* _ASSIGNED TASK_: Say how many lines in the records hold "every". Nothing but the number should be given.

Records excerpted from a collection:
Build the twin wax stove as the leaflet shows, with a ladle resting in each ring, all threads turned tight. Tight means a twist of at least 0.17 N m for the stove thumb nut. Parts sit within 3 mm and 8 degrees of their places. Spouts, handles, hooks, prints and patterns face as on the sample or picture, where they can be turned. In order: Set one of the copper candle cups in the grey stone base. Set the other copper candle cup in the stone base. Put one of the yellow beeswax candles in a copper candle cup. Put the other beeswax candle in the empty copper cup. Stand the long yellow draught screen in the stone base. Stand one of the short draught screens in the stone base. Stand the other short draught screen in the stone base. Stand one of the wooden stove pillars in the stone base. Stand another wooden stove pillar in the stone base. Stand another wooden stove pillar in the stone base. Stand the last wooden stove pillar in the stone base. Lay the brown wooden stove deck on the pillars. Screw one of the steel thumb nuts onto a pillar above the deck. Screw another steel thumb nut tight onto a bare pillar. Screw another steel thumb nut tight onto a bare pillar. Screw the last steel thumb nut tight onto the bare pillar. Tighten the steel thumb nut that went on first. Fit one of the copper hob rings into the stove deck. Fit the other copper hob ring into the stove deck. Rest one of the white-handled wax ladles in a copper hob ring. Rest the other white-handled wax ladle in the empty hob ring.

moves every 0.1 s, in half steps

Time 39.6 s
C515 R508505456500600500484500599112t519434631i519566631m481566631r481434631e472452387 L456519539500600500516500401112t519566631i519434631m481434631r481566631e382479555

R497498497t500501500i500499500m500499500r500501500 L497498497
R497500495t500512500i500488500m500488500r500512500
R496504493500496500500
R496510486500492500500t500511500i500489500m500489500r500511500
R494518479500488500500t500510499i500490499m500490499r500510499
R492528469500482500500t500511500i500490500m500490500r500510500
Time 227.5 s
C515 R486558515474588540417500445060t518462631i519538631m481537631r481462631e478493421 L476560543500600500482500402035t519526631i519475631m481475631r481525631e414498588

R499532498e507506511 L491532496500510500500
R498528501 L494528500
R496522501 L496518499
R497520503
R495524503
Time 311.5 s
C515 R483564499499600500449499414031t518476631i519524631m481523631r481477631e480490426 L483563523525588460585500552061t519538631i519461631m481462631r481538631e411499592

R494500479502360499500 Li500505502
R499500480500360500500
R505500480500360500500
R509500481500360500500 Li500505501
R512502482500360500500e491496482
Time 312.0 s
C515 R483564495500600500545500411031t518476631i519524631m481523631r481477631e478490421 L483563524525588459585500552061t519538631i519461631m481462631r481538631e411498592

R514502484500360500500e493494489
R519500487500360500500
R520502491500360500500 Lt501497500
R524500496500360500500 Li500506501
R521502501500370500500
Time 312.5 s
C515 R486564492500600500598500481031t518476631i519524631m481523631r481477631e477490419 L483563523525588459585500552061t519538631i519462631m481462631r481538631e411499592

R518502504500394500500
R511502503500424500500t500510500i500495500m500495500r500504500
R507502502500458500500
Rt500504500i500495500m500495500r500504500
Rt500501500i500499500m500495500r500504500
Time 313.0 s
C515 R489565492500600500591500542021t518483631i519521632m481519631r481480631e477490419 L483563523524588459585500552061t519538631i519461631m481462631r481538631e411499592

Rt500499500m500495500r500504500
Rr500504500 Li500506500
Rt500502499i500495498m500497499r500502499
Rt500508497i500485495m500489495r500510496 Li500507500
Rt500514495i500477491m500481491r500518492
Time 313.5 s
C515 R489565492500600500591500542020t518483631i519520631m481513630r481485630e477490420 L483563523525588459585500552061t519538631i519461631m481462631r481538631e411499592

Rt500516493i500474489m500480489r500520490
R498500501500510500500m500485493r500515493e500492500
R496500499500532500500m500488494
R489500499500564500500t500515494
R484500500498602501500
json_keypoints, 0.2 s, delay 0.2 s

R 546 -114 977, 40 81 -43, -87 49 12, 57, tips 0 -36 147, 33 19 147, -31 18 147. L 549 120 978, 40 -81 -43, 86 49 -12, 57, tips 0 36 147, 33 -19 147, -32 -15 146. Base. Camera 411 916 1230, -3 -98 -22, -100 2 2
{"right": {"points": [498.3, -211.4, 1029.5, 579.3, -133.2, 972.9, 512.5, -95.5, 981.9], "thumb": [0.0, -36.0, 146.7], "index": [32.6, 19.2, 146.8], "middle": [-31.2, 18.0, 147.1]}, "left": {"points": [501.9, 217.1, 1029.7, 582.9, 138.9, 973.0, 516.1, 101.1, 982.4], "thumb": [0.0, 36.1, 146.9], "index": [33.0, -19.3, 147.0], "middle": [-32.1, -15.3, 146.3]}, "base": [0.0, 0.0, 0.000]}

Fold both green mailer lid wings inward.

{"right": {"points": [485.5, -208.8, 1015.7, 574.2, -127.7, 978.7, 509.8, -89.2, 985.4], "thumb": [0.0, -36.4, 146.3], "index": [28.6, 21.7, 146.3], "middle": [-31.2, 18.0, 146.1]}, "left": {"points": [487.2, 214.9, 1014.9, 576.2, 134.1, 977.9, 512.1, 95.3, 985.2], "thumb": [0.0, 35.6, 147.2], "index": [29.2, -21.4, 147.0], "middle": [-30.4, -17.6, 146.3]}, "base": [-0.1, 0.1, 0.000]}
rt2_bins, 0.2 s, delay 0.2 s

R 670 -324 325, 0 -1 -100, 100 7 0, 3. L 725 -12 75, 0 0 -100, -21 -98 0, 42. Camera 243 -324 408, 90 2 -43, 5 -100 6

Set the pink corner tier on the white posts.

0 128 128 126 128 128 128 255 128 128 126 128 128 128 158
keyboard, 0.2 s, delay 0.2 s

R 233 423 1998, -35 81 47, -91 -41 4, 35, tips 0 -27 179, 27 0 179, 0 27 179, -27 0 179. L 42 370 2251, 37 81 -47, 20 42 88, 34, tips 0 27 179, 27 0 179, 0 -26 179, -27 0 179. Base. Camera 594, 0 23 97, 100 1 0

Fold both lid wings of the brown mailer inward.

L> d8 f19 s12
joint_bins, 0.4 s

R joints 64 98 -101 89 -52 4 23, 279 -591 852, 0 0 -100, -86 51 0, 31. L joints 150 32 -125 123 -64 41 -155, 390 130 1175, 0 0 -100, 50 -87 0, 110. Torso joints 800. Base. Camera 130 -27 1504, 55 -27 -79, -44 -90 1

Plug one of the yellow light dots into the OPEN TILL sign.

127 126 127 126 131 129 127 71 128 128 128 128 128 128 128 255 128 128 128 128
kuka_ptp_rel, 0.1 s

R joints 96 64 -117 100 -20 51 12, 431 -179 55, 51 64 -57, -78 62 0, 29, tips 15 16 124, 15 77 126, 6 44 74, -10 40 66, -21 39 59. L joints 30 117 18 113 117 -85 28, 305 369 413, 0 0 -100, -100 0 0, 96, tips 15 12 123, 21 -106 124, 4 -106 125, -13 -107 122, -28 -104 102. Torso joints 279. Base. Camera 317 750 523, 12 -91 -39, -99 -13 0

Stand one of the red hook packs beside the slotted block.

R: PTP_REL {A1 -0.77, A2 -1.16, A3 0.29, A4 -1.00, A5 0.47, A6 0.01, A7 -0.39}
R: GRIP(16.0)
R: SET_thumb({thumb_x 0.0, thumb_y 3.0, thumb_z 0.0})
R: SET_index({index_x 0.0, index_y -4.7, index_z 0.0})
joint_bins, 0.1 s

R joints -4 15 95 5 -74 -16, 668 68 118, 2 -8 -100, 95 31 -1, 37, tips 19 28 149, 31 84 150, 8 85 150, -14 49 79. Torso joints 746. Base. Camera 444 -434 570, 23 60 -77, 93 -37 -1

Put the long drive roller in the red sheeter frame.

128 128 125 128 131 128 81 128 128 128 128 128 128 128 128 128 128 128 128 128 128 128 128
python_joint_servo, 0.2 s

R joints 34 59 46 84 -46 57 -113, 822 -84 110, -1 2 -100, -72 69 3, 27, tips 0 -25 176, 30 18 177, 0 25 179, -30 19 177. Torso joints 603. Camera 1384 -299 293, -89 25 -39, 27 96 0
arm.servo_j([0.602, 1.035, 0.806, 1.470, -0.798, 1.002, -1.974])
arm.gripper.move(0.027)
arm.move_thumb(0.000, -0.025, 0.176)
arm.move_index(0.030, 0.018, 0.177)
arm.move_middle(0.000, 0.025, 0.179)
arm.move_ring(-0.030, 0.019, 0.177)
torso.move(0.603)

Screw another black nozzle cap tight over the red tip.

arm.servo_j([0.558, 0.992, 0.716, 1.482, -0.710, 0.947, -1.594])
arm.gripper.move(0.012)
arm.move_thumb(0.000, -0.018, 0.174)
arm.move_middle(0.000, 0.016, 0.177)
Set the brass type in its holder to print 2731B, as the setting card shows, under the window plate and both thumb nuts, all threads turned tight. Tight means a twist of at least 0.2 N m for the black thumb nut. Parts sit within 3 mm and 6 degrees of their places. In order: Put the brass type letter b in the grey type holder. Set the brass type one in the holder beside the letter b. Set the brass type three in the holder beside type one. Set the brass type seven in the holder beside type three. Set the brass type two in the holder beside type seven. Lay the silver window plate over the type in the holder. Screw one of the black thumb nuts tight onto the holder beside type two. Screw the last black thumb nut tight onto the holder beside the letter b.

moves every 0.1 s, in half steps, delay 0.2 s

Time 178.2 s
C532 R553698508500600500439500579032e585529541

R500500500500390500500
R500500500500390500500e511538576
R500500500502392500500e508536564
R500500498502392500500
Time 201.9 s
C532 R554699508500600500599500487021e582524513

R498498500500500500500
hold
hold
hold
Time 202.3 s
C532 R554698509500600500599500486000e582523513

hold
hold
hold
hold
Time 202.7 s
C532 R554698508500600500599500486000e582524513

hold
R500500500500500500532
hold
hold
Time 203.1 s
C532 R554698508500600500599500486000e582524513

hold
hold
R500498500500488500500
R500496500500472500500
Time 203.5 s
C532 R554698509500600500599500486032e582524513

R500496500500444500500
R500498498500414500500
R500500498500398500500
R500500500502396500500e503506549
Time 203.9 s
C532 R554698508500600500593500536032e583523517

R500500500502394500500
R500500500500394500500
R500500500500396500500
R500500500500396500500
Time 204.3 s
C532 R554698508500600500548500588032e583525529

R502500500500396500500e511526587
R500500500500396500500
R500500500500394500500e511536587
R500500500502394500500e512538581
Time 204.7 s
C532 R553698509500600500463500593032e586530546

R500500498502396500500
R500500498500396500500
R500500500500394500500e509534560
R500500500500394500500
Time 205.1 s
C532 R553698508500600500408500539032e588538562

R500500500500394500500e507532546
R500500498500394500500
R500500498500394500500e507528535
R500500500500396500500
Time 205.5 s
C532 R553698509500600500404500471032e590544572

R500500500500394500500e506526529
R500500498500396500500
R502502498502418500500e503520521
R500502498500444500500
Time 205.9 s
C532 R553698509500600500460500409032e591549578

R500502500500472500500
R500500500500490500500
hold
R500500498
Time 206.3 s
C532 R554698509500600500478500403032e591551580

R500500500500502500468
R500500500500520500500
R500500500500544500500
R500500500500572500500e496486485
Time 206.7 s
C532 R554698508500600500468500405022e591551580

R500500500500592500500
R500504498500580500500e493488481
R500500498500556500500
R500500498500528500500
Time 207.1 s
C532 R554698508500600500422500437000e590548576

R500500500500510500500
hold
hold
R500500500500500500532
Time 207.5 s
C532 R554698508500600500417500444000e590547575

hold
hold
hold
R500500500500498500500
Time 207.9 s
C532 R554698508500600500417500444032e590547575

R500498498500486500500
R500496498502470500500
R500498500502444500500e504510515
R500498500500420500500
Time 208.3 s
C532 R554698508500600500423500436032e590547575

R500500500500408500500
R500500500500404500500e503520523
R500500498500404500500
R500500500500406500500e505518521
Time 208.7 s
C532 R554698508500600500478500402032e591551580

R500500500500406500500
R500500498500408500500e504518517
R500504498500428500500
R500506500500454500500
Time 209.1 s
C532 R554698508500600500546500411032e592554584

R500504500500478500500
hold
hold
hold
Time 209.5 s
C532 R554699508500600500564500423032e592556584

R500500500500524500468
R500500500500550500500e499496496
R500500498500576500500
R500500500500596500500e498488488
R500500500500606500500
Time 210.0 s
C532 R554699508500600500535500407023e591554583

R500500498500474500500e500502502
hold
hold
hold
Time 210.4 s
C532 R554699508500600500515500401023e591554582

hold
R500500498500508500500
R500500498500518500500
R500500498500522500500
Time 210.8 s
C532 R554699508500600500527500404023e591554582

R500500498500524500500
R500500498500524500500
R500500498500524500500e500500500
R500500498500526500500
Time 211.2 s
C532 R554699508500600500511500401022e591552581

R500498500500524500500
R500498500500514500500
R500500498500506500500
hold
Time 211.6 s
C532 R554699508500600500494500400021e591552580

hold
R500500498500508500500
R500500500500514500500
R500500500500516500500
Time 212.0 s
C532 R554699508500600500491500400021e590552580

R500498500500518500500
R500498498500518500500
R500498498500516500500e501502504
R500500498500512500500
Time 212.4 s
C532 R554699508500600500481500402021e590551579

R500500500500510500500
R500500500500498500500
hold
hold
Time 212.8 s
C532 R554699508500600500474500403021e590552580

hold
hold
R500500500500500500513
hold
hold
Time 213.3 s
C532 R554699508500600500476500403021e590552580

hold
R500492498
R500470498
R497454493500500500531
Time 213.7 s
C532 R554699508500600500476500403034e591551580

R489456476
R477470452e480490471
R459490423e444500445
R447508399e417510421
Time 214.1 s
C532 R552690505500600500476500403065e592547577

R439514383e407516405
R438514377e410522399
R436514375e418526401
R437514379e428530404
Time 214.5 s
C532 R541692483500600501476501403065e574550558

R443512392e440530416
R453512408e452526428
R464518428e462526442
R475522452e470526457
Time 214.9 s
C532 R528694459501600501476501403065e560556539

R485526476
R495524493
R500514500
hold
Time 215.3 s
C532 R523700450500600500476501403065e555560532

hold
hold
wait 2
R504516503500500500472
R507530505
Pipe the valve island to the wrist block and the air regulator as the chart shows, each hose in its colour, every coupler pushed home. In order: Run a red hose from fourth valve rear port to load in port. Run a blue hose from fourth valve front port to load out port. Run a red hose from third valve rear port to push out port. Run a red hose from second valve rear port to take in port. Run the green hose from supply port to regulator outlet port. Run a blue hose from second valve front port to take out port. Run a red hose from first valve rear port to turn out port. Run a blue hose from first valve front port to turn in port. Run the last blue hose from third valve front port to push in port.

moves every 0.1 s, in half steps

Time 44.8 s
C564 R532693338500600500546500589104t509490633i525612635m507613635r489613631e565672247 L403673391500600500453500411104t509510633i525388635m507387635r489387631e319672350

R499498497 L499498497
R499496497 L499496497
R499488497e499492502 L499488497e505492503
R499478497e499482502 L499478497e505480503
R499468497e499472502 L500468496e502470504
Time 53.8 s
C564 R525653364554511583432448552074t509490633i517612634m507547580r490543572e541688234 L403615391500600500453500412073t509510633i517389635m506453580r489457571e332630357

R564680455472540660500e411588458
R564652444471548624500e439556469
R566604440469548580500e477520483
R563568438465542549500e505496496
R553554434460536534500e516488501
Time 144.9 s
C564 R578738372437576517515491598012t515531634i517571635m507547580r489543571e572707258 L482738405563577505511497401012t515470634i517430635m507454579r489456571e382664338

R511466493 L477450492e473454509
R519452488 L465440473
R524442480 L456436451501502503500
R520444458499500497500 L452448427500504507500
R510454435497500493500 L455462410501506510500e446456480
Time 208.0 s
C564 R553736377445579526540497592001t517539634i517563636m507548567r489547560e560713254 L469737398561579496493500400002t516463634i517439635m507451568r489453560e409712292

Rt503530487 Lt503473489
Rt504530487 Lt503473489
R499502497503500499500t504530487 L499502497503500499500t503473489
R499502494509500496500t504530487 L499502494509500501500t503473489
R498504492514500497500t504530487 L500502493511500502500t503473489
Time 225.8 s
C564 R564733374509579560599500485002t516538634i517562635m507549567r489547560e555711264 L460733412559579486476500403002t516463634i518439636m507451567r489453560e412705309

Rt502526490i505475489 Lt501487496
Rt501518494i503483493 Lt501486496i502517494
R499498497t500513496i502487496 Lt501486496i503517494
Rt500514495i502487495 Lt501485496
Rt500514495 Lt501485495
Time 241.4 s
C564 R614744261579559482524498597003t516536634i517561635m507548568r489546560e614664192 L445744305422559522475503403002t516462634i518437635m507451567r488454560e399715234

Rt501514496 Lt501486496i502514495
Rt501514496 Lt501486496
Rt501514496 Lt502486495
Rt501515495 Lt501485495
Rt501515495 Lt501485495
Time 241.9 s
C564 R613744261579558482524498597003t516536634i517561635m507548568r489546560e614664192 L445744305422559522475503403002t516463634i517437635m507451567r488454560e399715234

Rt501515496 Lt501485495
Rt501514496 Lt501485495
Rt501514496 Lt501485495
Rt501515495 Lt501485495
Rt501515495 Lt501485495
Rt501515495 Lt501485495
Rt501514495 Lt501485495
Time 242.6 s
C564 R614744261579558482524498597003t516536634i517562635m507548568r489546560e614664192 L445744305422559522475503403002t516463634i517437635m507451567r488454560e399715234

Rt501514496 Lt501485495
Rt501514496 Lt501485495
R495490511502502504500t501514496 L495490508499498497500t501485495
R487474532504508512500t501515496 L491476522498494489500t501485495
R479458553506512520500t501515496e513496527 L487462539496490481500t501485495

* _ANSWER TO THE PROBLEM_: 4